Understanding Sales processes isn’t a “nice to have.” It’s required if you want to tell a real story with your data.
3. RevOps is your bridge to the CRO, whether you realize it or not
Marketers love talking about MQLs, nurture strategy, engagement scores, and “top of funnel.” CROs do not care about any of that language.
They want answers to:
- “Where will revenue come from?”
- “What’s slowing deals down?”
- “What creates the highest-quality pipeline?”
If you’re a MOPs person who can translate your work into those answers, you become invaluable. And the fastest way to learn the CRO’s language is to get close to RevOps. They’re already in those conversations every day.
4. Spend time with BDRs. It’ll change everything.
I tell every marketer I work with: If you want to understand revenue, sit with the BDRs.

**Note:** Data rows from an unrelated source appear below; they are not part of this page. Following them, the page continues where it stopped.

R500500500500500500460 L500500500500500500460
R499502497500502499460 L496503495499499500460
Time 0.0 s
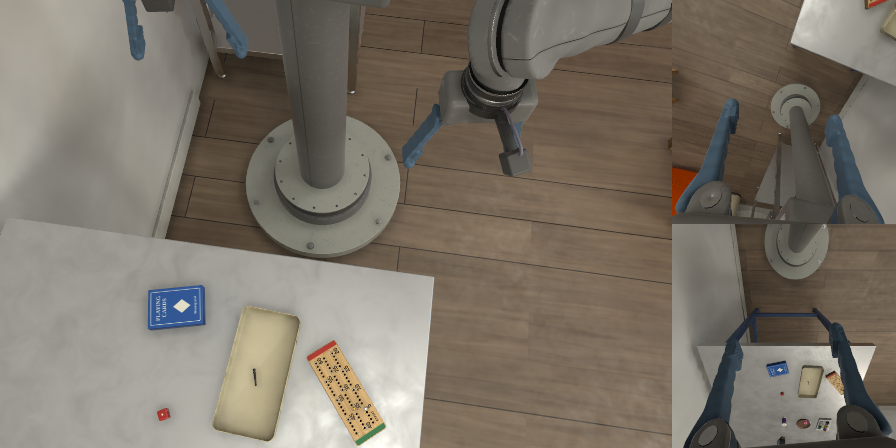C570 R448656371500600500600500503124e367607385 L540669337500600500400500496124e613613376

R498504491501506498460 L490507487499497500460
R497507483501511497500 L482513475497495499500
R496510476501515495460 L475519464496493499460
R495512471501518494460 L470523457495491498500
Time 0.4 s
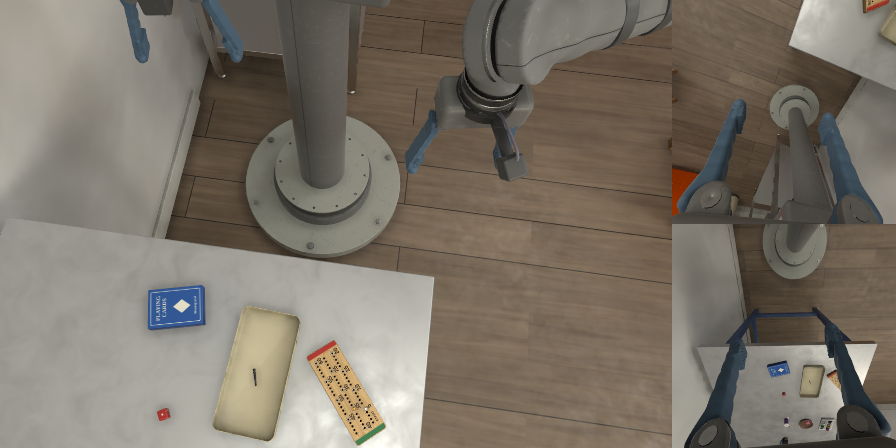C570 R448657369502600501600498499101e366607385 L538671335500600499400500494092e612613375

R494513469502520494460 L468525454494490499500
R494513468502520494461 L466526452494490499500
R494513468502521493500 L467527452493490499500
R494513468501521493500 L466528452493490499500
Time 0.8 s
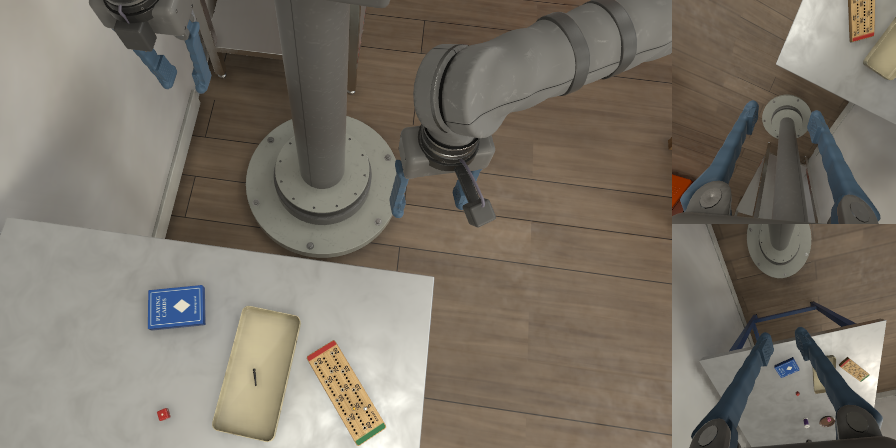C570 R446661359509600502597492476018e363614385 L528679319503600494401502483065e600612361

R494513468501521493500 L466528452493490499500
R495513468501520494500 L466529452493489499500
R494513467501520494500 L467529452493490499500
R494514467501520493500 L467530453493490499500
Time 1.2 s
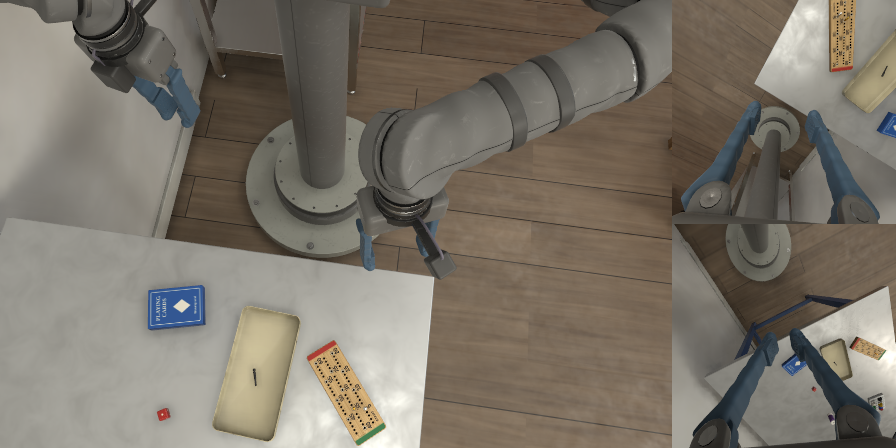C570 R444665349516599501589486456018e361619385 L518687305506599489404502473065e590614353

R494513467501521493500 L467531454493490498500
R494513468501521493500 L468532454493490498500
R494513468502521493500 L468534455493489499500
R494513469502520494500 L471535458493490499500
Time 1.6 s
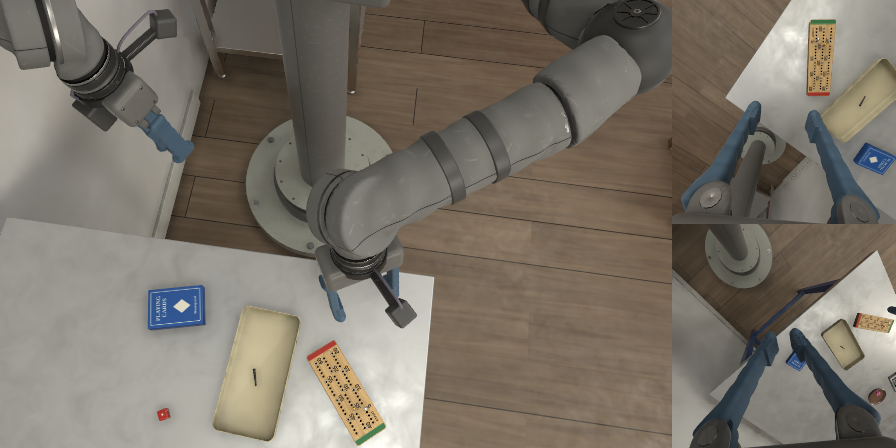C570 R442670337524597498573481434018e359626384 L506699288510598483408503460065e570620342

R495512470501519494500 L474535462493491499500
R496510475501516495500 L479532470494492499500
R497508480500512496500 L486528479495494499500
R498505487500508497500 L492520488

Not for a formal meeting. Just… go watch them work.
What you’ll learn:
- What they actually click in Salesforce
- How they decide if something is “good”
- How they use (or avoid) your lead scoring
- Why certain data points matter to them
- Where handoff breaks in practice, not theory
This is where your best improvements come from.
Not whiteboards.
Not flow charts.
Actual behavior.
5. You and RevOps either partner… or nothing works
Marketing Ops can’t win alone.
Sales Ops can’t win alone.
BDRs can’t win alone.
Revenue is a team sport.
When MOPs and RevOps partner well:
- your lifecycle finally matches what is actually happening
- your lead routing makes sense to humans
- your dashboards help people do their jobs better
- your attribution stops getting questioned
- your CRO trusts your numbers
- your tools stop duct-taping around each other
When they don’t partner well? You end up with messy data, frustrated teams, and a MarTech stack that gets blamed for problems it didn’t cause.
6. Understanding sales doesn’t make you less of a MOPs person. It makes you better.

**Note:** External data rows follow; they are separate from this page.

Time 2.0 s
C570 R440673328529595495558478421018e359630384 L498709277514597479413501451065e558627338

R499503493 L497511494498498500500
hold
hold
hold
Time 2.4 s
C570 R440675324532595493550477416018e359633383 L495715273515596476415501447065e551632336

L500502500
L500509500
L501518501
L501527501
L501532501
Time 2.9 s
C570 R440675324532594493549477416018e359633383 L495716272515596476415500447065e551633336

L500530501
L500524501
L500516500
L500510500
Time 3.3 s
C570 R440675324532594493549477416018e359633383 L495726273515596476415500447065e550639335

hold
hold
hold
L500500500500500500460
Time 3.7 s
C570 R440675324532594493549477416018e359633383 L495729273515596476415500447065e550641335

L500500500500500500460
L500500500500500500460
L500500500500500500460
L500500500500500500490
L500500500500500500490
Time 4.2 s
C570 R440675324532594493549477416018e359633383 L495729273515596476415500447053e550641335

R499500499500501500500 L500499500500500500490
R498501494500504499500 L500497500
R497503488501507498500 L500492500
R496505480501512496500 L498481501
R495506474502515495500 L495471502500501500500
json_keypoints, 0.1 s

The best MOPs pros I know aren’t “tool people.” They’re problem solvers who understand the entire revenue engine.
You can be incredible at:
- Marketo
- HubSpot
- 6sense
- Demandbase
- Clay
- Zapier
- ZoomInfo
- Salesforce integrations
…but the moment you understand how sales actually works, everything clicks into place.
You stop just building things. Instead, you start building things that move revenue forward.
7. Your future career will thank you
MOPs is evolving fast. Organizations want people who understand cross-functional impact, not siloed operations. If you ever want to move into:
- Director of Marketing Ops
- Head of RevOps
- CMO
- Consulting
- Anything that touches revenue strategy
…your RevOps fluency will be one of the biggest unlocks in your career.
(And no, you probably still won’t need to touch CPQ.)
Final thought
Marketing Ops is so much more than running campaigns or fixing sync errors.
We’re the ones who build the systems that both marketing and sales rely on.
We’re the ones who translate activity into actual impact.
We’re the ones who turn chaos into clarity.
Understanding RevOps doesn’t take you away from MOPs.
It makes you the most valuable person in the revenue engine.